Melih Garipler’in Altınordu’da geçirdiği yıllar içinde unutamadığı olaylardan biri de 1962 kışında Almanya’da katıldıkları bir turnuvaydı. Nehir Çetintaş, “Hatta seni izlemeye yabancılar gelmiş oraya,” diye hatırlatınca esprili bir dille o günleri anlatıyor: “Selahattin Tetik diye bir antrenörümüz vardı. Biz Altınordu olarak en büyük çıkışı onun zamanında yaptık. Adamın aslında futbolla hiç ilgisi yoktu. Atletizm antrenörüydü. Bütün antrenmanlarımız kırk beş dakika sürüyordu fakat bittikten sonra hepimiz tay gibi oluyorduk. Bir form yakaladık biz, birinci devreyi lider bitirdik. İşte o sene Almanya’nın en kuzeyinde Kiel’de kışın bir turnuvaya gittik. Benim de yeni yıldızım parlıyor. İtalya’dan beni izlemeye gelmişler ama o karın, çamurun içinde beni görememişler. Biz batağın içinde kaybolduk. Kar, tipi, yağmur sürekli yağıyor, ben nasıl oynayacağım orada. Biz İzmir’de 0 dereceyi görmemişiz, orada donduk. Kaleci topu kaleden çıkarıyordu, bir de Yılmaz santra yapıyordu, yani bizim ayağımıza hiç top değmedi.”
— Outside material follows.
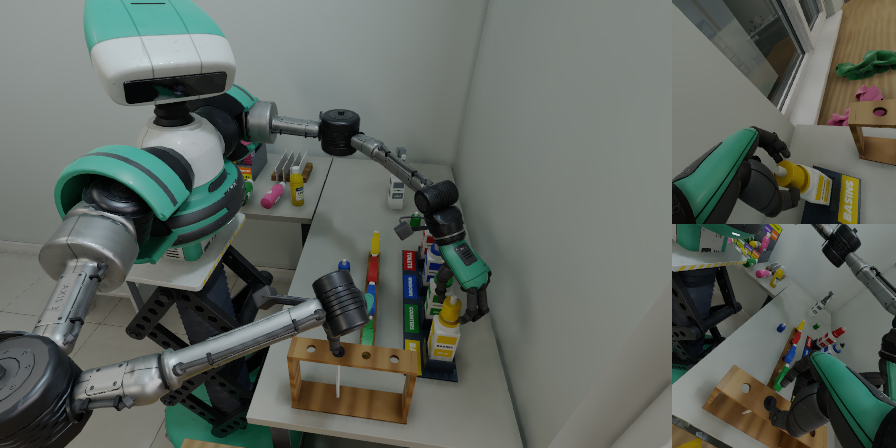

Hikmet Orhunbilge (solda) ile.
“Biz Almanya’ya 1962’de gitmiştik. O zaman Türkiye’de benim bildiğim üç tane çim saha vardı. Biri Ankara’da, diğeri Konya’daydı. Bir de galiba Manisa sahası çimdi. Orada gezerken Hamburg SV’nin tesislerine gittik. Ben çift kale direkleri olan tam on beş tane çim saha saydım. Alt yapıdaki çocuklar halı gibi sahada antrenman yapıyor, sonra duşunu alıyor, masajını yaptırıyor, yemeğini yedikten sonra eve gidiyordu. Türkiye’de o zaman bırak altyapıyı A takımlarında yoktu bu imkânlar. Bir ayakkabı için İstanbul’a giderdik. Dinyakos vardı orada, bir ay evvelden sipariş verirdik. Bizim son zamanlarımıza doğru İzmir’de Ahmet Şamar çıkmıştı. Yazlığa gitmeden evvel bir 70’lik alıp ona bırakırdık. Döndüğümüz zaman ayakkabımız hazır olurdu. Son senemde Almanya’dan vidalı bir ayakkabı almıştım, fakat giyemedim, alışkın değiliz ki! Dinyakos’un ayakkabısı ayağı sarıyordu, o yüzden Adidas’ı giyememiştim.”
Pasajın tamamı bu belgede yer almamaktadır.